News

Aung San Suu Kyi Akan Hadapi Sidang Korupsi, Terancam Penjara 15 Tahun Lebih

Ia sedang diadili atas pelanggaran pembatasan virus corona selama Pemilu, mengimpor walkie-talkie secara ilegal, dan penghasutan.


Aung San Suu Kyi Akan Hadapi Sidang Korupsi, Terancam Penjara 15 Tahun Lebih
Potret yang dirilis Kementerian Informasi Myanmar pada 26 Mei menunjukkan kehadiran Aung San Suu Kyi dan Presiden Win Myint di sidang pertama mereka. (Foto: AFP) ()

AKURAT.CO Junta Myanmar akan mengadili pemimpin terguling, Aung San Suu Kyi, atas korupsi, menurut keterangan pengacaranya pada Jumat (17/9). Persidangan ini menambah panjang sejumlah kasus yang sedang berlangsung yang bisa membuatnya dipenjara hingga beberapa dekade.

Dilansir dari AFP, Aung San Suu Kyi telah menjadi tahanan rumah sejak ia dan pemerintah terpilihnya digulingkan oleh militer dalam kudeta pada bulan Februari. Peraih Nobel berusia 76 tahun itu saat ini sedang diadili atas pelanggaran pembatasan virus corona selama Pemilu yang dimenangkan partainya tahun lalu, mengimpor walkie-talkie secara ilegal, dan penghasutan.

Ia pun akan menghadapi persidangan lainnya atas 4 tuduhan korupsi. Persidangan ini akan dimulai pada 1 Oktober di ibu kota Naypyidaw, menurut pengacaranya, Khin Maung Zaw. Setiap dakwaan korupsi memuat ancaman hukuman maksimal 15 tahun.

Baca Juga: Korban Kudeta Hampir 900 Orang, Aung San Suu Kyi Justru Hadapi Dakwaan Baru dari Junta

Proses persidangan ditunda selama 2 bulan dan baru dilanjutkan pekan ini. Aung San Suu Kyi pun melewatkan hari pertama dengan alasan kesehatan. Sementara itu, wartawan telah dilarang meliput seluruh proses sejauh ini.

Junta juga mendakwanya karena menerima pembayaran emas secara ilegal dan melanggar undang-undang (UU) kerahasiaan era kolonial. Namun, kasus ini belum dibawa ke pengadilan.

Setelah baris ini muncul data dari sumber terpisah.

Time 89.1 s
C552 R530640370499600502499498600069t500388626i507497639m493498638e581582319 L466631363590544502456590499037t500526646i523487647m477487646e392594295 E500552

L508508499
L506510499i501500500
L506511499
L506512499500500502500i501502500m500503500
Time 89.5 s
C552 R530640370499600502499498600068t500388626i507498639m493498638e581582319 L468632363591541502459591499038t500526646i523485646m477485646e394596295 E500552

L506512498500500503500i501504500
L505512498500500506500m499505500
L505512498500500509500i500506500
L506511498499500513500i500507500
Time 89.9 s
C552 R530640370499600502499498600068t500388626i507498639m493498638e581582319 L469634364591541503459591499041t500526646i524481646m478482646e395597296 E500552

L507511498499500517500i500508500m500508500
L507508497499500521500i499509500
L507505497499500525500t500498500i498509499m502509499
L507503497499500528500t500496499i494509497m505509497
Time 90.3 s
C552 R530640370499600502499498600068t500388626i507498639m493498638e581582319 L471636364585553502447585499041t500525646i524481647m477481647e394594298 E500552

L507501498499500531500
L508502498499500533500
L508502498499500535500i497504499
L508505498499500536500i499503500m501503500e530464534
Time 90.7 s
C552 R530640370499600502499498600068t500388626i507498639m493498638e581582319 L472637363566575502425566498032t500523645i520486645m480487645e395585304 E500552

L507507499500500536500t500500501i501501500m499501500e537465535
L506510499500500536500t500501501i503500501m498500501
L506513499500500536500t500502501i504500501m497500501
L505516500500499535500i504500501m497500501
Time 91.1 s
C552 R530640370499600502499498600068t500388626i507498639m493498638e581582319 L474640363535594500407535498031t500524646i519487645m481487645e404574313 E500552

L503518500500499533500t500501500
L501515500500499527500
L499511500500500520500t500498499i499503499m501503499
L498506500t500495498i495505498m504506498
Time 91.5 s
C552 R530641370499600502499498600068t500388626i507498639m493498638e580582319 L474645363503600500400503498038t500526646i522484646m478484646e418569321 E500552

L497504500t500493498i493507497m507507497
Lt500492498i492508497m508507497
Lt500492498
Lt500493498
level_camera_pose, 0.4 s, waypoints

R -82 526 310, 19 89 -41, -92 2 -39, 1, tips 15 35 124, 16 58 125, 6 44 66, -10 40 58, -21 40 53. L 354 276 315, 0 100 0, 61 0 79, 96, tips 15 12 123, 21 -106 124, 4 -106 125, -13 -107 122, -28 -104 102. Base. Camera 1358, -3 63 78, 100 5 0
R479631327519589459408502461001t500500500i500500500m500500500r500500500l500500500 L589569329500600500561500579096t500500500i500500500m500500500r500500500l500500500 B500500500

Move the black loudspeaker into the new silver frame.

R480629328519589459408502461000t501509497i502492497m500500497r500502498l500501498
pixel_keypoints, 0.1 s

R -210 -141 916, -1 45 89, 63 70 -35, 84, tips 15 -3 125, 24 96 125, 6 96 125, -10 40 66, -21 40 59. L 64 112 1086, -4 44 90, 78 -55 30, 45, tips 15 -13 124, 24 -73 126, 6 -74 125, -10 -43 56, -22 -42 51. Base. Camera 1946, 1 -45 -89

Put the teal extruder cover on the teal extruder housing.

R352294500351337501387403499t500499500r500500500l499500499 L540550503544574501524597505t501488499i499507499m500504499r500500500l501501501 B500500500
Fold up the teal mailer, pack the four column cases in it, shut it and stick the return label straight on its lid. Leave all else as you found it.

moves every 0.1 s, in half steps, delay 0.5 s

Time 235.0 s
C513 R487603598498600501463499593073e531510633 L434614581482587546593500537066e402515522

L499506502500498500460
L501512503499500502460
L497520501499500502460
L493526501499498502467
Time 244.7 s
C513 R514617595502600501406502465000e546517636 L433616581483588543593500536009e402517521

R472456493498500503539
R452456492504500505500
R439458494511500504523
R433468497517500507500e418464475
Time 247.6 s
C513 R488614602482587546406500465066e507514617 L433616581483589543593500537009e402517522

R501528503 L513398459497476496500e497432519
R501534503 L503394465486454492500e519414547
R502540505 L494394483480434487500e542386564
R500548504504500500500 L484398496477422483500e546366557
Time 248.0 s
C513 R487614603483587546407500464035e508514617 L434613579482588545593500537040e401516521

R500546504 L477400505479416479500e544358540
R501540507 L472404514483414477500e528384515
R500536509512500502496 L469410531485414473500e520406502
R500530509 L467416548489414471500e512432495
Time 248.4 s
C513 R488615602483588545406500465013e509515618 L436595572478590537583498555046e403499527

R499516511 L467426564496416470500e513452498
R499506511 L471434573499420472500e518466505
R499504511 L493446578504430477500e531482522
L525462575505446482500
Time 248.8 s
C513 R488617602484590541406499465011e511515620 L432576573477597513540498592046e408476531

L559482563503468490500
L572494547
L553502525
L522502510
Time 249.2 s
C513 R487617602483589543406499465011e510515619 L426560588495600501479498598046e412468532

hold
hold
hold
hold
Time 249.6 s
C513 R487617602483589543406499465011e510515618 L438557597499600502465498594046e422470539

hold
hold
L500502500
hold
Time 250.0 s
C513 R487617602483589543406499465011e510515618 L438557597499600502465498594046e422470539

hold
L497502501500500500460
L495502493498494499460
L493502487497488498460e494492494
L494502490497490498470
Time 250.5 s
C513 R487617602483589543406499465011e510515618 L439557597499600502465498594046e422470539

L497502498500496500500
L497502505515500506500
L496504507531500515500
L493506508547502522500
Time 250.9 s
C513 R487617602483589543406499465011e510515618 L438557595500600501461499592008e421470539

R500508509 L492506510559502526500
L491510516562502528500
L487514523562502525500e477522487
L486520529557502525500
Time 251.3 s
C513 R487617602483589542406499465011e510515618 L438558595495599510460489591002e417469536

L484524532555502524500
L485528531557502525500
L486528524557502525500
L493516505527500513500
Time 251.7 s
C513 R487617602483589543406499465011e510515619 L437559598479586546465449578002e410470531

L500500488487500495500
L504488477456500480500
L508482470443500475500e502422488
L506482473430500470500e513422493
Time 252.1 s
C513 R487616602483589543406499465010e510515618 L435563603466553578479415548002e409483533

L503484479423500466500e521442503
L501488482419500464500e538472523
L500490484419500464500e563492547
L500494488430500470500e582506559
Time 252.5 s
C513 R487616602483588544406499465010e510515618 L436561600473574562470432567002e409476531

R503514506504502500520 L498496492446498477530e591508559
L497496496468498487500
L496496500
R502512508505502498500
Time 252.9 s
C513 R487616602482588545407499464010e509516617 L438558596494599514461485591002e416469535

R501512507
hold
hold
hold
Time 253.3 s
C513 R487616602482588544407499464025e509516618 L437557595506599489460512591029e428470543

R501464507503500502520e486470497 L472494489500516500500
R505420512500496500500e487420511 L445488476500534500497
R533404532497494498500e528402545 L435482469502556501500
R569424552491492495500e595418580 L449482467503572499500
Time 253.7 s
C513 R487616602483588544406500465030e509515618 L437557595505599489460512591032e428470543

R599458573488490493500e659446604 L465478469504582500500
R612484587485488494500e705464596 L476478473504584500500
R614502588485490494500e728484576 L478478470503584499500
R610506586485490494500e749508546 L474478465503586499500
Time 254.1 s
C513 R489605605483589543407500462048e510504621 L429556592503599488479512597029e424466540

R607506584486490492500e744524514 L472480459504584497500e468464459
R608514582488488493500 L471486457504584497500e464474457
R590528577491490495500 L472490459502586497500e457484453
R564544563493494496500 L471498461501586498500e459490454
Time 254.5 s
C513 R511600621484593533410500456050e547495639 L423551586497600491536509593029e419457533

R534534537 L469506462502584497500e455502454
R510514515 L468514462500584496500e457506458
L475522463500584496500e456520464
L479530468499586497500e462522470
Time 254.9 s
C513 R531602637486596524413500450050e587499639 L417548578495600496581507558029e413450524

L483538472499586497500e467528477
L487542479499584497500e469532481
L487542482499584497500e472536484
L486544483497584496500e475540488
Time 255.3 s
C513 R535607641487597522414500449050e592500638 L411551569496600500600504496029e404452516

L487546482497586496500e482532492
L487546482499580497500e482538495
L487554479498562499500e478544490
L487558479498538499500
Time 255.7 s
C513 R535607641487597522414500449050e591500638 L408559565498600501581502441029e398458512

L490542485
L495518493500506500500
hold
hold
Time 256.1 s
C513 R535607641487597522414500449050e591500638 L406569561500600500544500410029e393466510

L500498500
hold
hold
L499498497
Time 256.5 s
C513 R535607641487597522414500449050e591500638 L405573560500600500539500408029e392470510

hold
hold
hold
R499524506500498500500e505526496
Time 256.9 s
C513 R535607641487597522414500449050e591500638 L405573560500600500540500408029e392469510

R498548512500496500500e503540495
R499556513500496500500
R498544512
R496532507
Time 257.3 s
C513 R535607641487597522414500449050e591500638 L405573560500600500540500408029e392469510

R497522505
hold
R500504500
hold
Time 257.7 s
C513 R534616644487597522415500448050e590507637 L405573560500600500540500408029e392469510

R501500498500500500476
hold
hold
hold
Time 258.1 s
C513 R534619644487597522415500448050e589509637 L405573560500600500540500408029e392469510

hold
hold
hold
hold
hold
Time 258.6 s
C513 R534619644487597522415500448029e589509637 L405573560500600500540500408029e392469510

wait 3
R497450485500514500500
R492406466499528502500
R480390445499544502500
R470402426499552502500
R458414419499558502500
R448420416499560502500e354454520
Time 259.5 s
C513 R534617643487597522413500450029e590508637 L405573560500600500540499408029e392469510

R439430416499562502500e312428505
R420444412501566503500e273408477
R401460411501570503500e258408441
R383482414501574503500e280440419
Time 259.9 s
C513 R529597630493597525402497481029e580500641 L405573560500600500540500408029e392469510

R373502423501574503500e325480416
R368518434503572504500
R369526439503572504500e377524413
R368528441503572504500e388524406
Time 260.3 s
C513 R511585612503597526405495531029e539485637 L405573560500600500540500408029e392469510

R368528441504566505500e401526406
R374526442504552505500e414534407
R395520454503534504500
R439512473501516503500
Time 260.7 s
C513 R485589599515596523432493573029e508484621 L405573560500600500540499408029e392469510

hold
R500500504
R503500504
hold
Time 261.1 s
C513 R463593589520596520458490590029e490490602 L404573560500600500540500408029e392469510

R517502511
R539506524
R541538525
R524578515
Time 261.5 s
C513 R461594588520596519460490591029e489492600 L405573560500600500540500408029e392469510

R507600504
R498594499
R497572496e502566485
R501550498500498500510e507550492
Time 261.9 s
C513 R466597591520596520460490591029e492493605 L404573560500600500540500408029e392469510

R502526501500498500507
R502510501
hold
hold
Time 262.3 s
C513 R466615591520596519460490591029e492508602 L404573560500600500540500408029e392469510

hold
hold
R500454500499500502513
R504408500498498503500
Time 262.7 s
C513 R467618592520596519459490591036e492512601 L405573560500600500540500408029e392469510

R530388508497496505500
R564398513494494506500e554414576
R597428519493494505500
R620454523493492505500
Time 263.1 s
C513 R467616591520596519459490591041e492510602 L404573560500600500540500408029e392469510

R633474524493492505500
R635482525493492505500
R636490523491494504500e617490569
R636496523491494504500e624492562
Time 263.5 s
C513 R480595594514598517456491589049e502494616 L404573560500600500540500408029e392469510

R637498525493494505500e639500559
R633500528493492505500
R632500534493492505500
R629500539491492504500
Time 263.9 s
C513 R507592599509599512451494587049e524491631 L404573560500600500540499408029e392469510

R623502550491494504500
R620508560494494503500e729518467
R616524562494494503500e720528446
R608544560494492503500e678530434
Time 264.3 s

Pemerintahnya digulingkan oleh militer karena dugaan kecurangan suara selama Pemilu 2020. Dalam Pemilu itu, partainya, Liga Nasional untuk Demokrasi, mengalahkan partai politik yang bersekutu dengan para jenderal.

Kudeta ini pun memicu pemberontakan nasional dan kerusuhan, sehingga perekonomiannya lumpuh. Lebih dari 1.100 orang tewas dan lebih dari 8 ribu warga ditangkap, menurut kelompok pemantau lokal. Namun, militer mengatakan jumlah korban jauh lebih rendah daripada angka tersebut.[]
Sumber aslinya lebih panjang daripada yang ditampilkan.